Question 1114805
this is what i think it will be.


the probability that a patient receives the drug treatment is 10/100 = .1


the formula for that is p(D) = .1


10% of the time, the patient is cured using the drug, and 90% of the time the patient is cured without taking the drug.


the formula for that is p(C) = .1 * .75 + .9 * .5 = .525


the probability that a person is cured and has taken the drug is .1 * .75 = .075


the formula for that is p(C and D) = .075


given that a person is cured, what is the probability that the person took the drug.


the formula for that is p(D given C) = p(C and D) / p(C).

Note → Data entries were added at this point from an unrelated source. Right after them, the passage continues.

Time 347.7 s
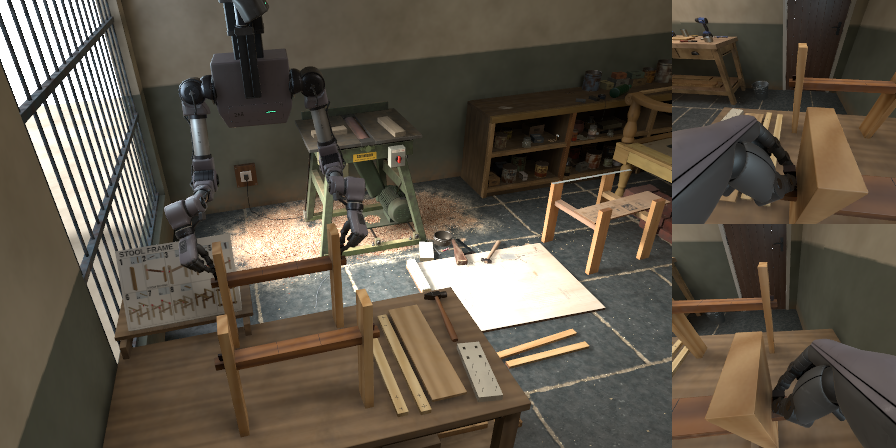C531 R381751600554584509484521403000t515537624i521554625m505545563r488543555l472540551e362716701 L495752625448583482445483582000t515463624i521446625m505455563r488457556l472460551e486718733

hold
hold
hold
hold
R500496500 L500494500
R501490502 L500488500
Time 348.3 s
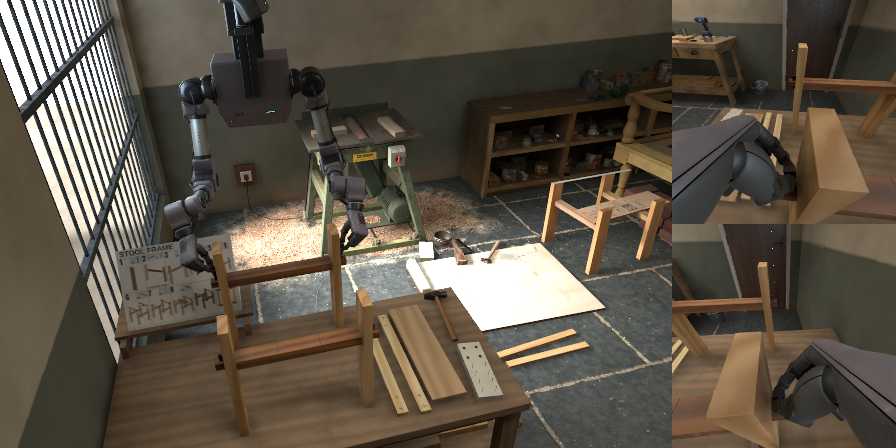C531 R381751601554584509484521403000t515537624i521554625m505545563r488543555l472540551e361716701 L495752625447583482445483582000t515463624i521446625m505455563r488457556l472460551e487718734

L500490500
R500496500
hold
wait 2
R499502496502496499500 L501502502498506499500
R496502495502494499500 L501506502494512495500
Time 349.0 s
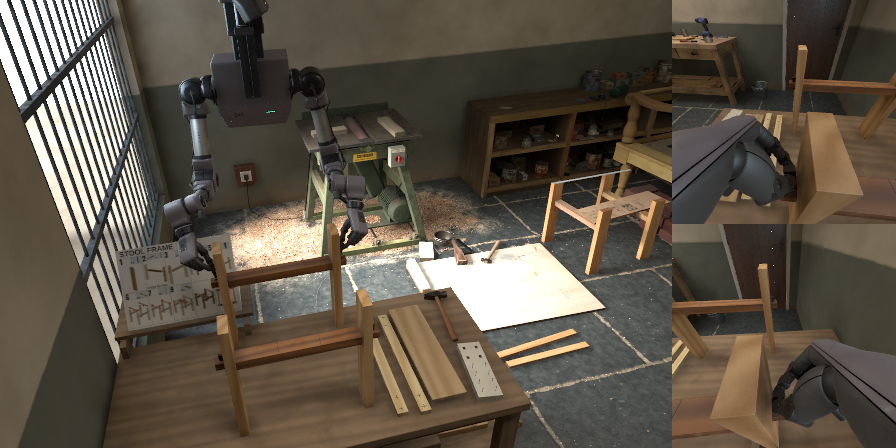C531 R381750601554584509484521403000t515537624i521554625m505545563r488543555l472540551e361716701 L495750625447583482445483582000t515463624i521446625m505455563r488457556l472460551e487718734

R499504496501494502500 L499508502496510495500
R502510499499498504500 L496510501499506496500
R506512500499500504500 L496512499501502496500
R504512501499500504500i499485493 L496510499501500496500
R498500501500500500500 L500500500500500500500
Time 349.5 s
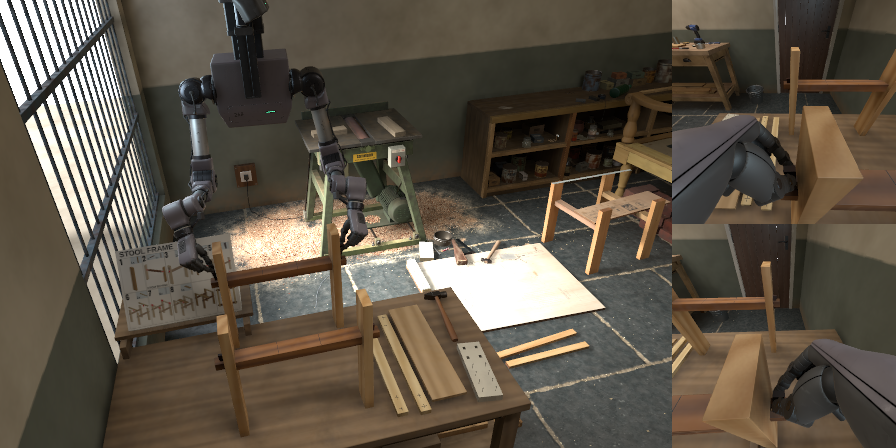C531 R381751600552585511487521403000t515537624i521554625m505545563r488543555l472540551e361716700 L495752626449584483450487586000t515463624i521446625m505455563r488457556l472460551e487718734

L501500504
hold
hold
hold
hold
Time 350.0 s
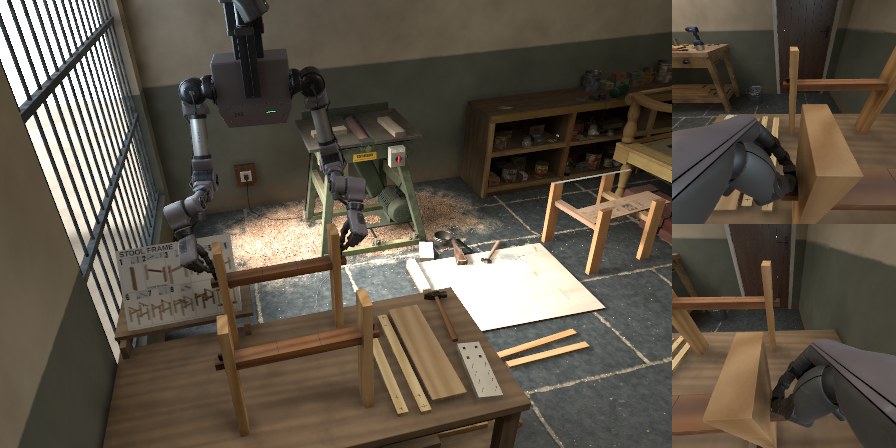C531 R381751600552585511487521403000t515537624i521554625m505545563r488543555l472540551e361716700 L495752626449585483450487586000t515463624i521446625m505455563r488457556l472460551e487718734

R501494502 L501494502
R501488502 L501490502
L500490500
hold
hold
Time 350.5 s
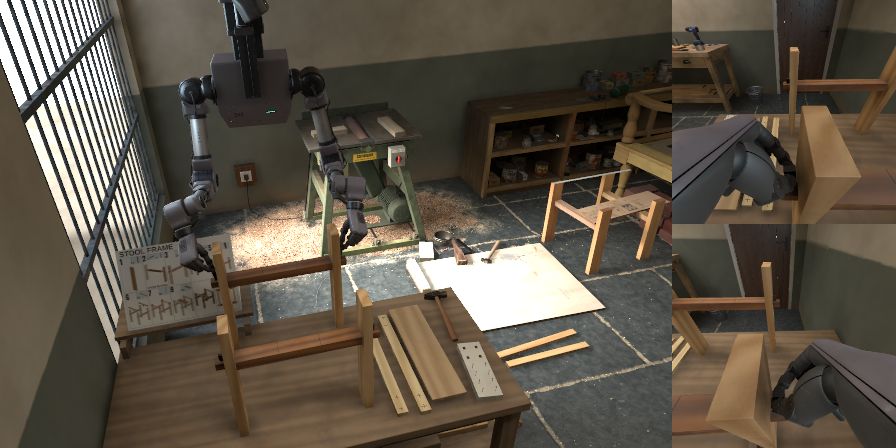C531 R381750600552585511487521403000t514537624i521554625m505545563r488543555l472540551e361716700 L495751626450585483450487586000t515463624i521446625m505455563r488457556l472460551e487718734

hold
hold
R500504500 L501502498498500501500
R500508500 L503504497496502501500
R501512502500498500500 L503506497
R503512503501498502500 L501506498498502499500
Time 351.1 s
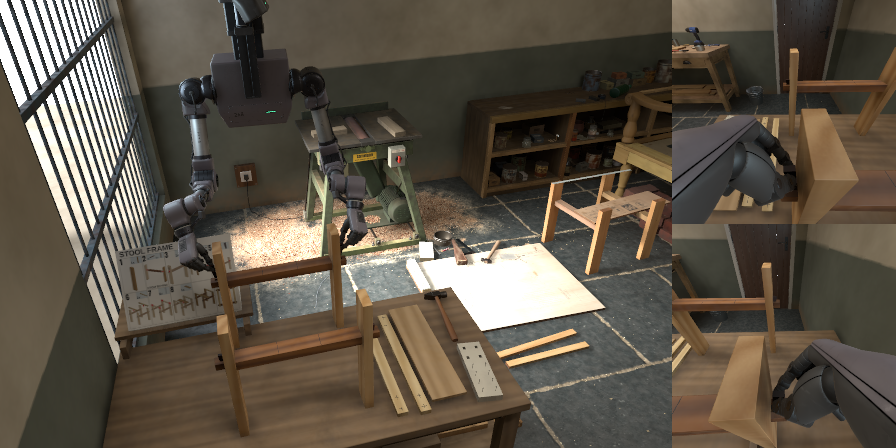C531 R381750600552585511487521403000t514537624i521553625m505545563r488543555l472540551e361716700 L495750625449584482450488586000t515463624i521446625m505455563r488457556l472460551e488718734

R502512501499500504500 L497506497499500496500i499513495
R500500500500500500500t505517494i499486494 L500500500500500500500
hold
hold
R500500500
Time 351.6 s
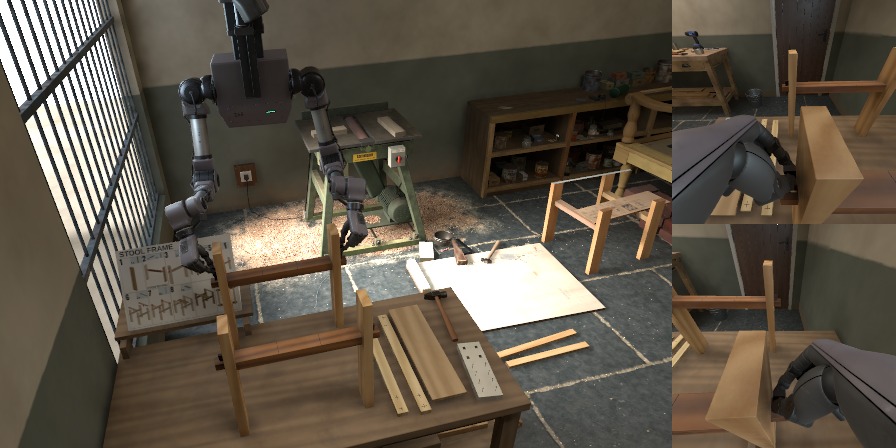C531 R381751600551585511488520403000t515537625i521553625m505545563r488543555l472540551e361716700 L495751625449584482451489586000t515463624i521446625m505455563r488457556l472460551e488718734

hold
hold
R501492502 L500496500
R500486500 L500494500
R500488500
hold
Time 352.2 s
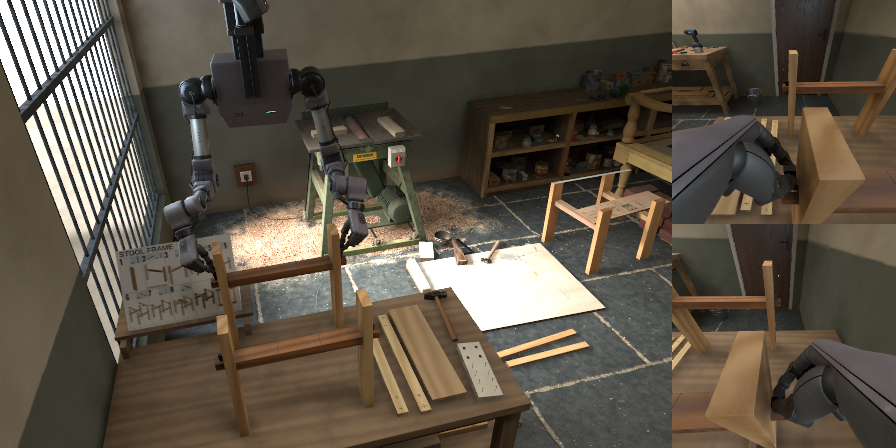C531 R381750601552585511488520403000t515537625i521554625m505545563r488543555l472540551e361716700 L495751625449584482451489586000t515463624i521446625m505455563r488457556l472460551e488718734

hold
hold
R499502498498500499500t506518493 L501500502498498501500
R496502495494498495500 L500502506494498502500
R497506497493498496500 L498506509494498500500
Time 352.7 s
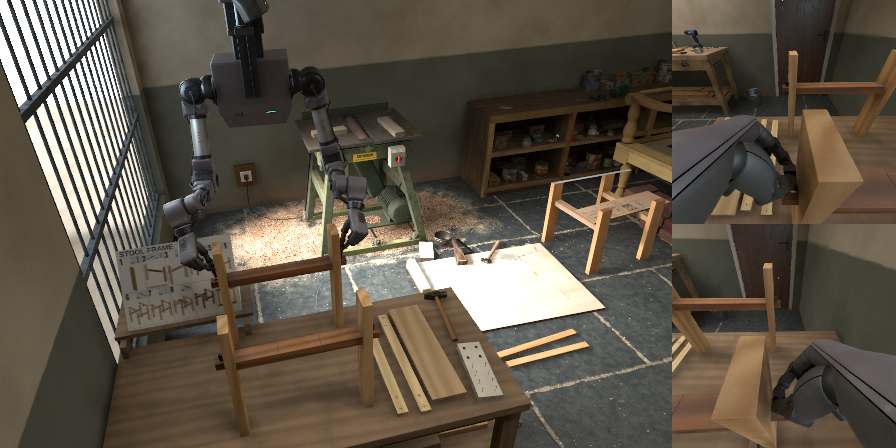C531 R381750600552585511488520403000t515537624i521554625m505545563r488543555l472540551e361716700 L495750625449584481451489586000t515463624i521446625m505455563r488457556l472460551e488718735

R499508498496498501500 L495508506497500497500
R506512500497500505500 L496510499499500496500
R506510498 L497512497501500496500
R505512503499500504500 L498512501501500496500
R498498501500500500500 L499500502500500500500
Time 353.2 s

that becomes p(D given C) = .075 / .525 = .1428571429.


i usually try an experiment to see if what i did is reasonable.


my experiment for this problem is as follows.


assume 1000 patients.


10% of them receive the drug and 90% of them don't.


that makes 100 who received the drug and 900 who didn't.


75% of the ones who took the drug are cured = 75


50% of the ones who didn't take the drug are cured = 450.


total number of cured patients = 525.


525/1000 = .525, so p(C) looks like an accurate ratio.


given that a person is cured, what is the probability that the person took the drug.


525 were cured and, out of them, 75 took the drug.


75/525 = .1428571429, so p(D given C) looks good as well.


75 patients out of the 1000 gook the drug and were cured.


p(D and C) = 75 / 1000 = .075, so that ratio looks good as well.


the solution looks reasonable, so i would go with that.